Mocking Method Purpose
return_value Set the value returned by the mock
side_effect Set exception or dynamic return values
assert_called_once Check if mock was called exactly once
assert_called_with Check arguments of the last call

Mocking is especially useful for isolating the code under test from its dependencies, making your tests faster and more reliable.

Logging for Debugging

Sometimes, debugging with pdb isn't practical, especially in production environments. That's where logging comes in. Python's logging module lets you add log messages to your code that can be turned on or off depending on the severity level.

Configure logging at the start of your application:

import logging

logging.basicConfig(level=logging.DEBUG, format='%(asctime)s - %(levelname)s - %(message)s')

Then, add log statements throughout your code:

def complex_calculation(x, y):
    logging.debug(f"Starting calculation with x={x}, y={y}")
    result = x * y
    if result < 0:
        logging.warning("Result is negative")
    logging.debug(f"Calculation result: {result}")
    return result

By setting the log level to DEBUG, you'll see all messages.
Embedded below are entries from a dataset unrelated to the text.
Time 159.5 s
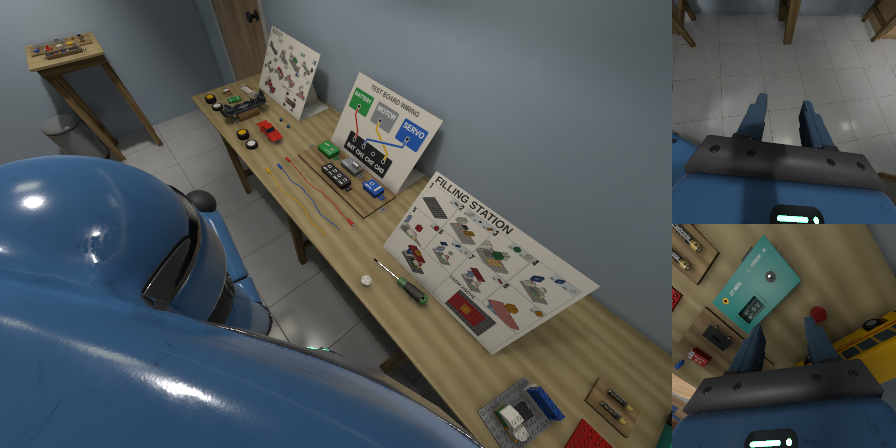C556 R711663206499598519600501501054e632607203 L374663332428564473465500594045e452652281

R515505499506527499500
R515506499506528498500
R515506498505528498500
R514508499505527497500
In production, you might set it to WARNING or higher to reduce noise. Logging provides a non-intrusive way to track your program's behavior without stopping execution.

You can also direct logs to different outputs, like files:

logging.basicConfig(filename='app.log', level=logging.DEBUG)

This is invaluable for post-mortem debugging when you need to understand what happened after a crash.

Handling Flaky Tests

Flaky tests are tests that sometimes pass and sometimes fail without any changes to the code. They erode trust in your test suite and should be fixed ASAP. Common causes include reliance on external services, timing issues, or shared state.

To avoid flaky tests:

  • Isolate tests: Ensure each test sets up its own data and doesn't depend on others.
  • Use mocking: Replace unreliable dependencies with predictable mocks.
  • Avoid sleep calls: Instead of time.sleep(), use polling or events if waiting for a condition.
  • Run tests multiple times: Tools like pytest-flakefinder can run tests repeatedly to expose flakiness.

If you encounter a flaky test, try to reproduce it consistently. Add more logging around the failing area to understand what's happening. Sometimes, increasing timeouts or adding retries can help, but be cautious—this might mask underlying issues.

Debugging in IDEs

If you're using an IDE like PyCharm or VSCode, you have powerful graphical debugging tools at your disposal. These allow you to set breakpoints by clicking in the margin, inspect variables in a panel, and step through code with buttons instead of typing commands.

In PyCharm, for example, you can right-click and select "Debug" instead of "Run" to start a debugging session. You can then hover over variables to see their values or use the debug console to execute expressions.

IDE debuggers often provide a more intuitive experience than command-line pdb, especially for complex codebases. They also integrate with your test runner, letting you debug failing tests directly.

Testing Best Practices

To wrap up, here are some best practices to keep in mind as you write and maintain your tests:

  • Write tests before or alongside code (Test-Driven Development can be very effective).
  • Keep tests small and focused on one behavior.
  • Use descriptive test names that indicate what is being tested.
  • Run your tests frequently to catch regressions early.
  • Aim for high code coverage but don't sacrifice quality for quantity.
  • Refactor tests when you refactor code to keep them maintainable.
  • Treat test code with the same care as production code.

Remember, the goal of testing is not just to find bugs but to prevent them. A good test suite gives you confidence to make changes and add features without breaking existing functionality.

Happy testing and debugging! May your code be ever bug-free and your tests always green.